IF Apple’s Tim Cook has his way, you won’t be paying by cash or using a plastic credit card — you won’t even need a wallet.

SOON, when you head out to do the shopping, the catchcry will be: “Don’t forget your phone.”

If Apple’s Tim Cook has his way, you won’t be paying by cash or using a plastic credit card. You won’t even need a wallet. Instead you’ll wave your iPhone in front of a scanner or twist your wrist to consummate payment with an Apple Watch.

It’s now a few short weeks before Apple’s revolutionary payments systems starts in the US. In Cupertino, California, last week, Apple said an update to its iOS 8 operating system in October would herald its rollout there.

How Apple Pay works

But Apple Pay won’t make it to Australia this year because, as Apple explains, unique deals have to be done in each country for it to happen. Financial institutions, credit card providers, retailers and merchants need to be on board, and agreements reached regarding how much Apple collects in transaction fees. In any case, Apple is expected to net squillions from this venture.

In Australia, local banks are reported to be keen to embrace the system and ditch what’s now regarded as less-than-fantastic plastic, especially for security reasons.

Once the system is implemented, a merchant will no longer take your credit card to scan it; they won’t know your name, credit card number, its expiry date and four-digit code.

Instead a transaction will take place electronically using a unique and encrypted “device account number” for your Apple gadget.

No one can transact using that identifier without establishing your identity on the smartphone using a thumb print. And no, a thief won’t be able to sever your finger and steal it to make payments: radio frequencies used with Apple’s Touch ID scan your skin’s sub-epidermal layers, so it works only when your finger is alive.

Apple has confirmed that iPhone payments can be made using existing tap-and-pay machines in shops. Retailers won’t need to buy new gear for Apple Pay, which should help the system roll out earlier rather than later.

To use Apple Pay, you first need to add credit and debit card details to the Passbook app already on iPhones. You use it already for storing tickets and coupons. For example, when I fly with Virgin Australia and perform mobile check-in online, a boarding pass automatically appears in this app.

For Apple Pay, if you have a credit card attached to an iTunes account, you just need to enter the card security code.
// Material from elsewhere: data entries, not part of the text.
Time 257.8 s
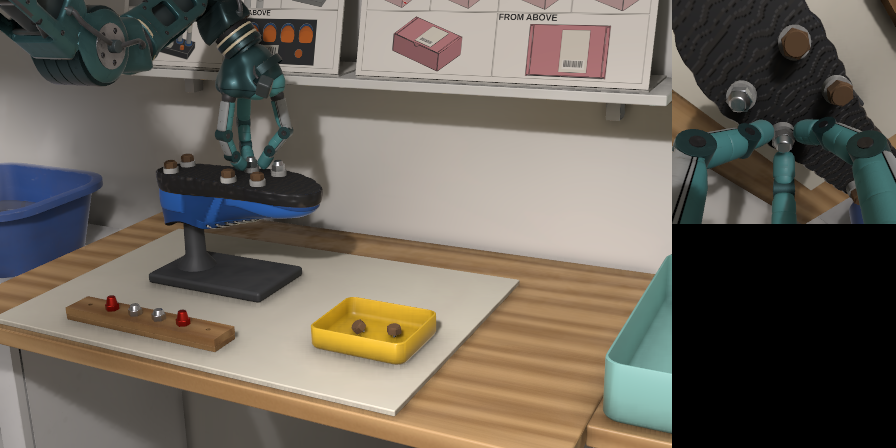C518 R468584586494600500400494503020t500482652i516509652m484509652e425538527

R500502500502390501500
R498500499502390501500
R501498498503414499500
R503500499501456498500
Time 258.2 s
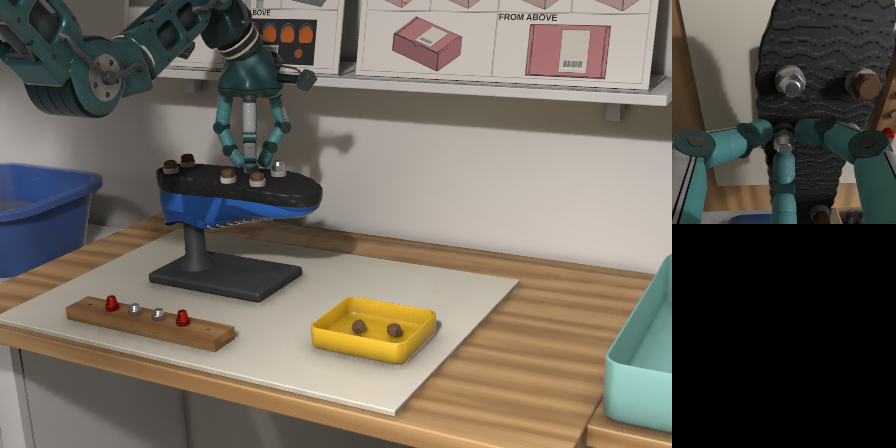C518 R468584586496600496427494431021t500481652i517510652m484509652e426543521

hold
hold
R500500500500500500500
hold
If you want to add other cards, you can enter details manually, or take a photo of your card with the iPhone’s iSight camera. As Apple Pay uses biometric identification, users must register a thumb or finger with the Touch ID feature. Registration is found in handset settings.

To make a payment, you place a registered digit on the home button as you wave the phone in front of the scanner. That action not only identifies you as the purchaser, it also prevents someone else from using your phone to make payments.

Apple Pay is also gearing up for use online, with biometric identification to be used as it is now for making iTunes purchases.

Apple says credit and debit card details are not stored on the phone. Once accounts are initially verified, a credit card is identified by the device account number and stored in what’s called the “secure element”, a computer chip found in iPhone 6 and 6 Plus devices only.

The phone communicates with the retailer using short range wireless technology known as near field communication or NFC. It, too, is on the iPhone 6 series model but not earlier iPhone models. So you definitely need an iPhone 6 or iPhone 6 Plus for Apple Pay.

The upcoming Apple Watch can be used to make payments, too — you wave your wrist in front of the scanner instead of your iPhone. To identify yourself, enter a passcode while the watch is on your wrist before making a payment. To make sure a thief can’t transact from a stolen watch, access to Apple Pay is revoked when you remove the device from your arm.

Through its new Health app, Apple also is positioning itself to be the central data repository for health and activity data.

Available as part of the new iOS 8 operating system rollout now under way, the app can track almost 70 things including blood glucose, blood pressure, body temperature, caffeine level, cycling distance, flights of stairs climbed, heart rate, potassium levels, sleep analysis, steps and even falls.

The M8 co-processor in iPhone 6 and 6 Plus provides some of this data, for example steps and flights of stairs climbed. You can also enter data manually. Eventually most data will come from third-party devices that populate the health app.

Nike, Jawbone, Fitbit, Withings, Strava, RunKeeper and Wahoo Fitness are understood to be preparing to forward data collected by their own apps on to the Apple Health app.

For example, sleep data gleaned by a Jawbone Up device and synched with the Jawbone Up app on an iPhone will be pushed to the Apple Health app and displayed in the app’s extensive health data dashboard.

The interesting development here is that Apple is reported to be negotiating how the data can be used by hospitals and clinics.

Appleinsider reports Apple is working with the Mayo Clinic on an app that lets hospitals be contacted if any data in the Health app reaches dangerous levels.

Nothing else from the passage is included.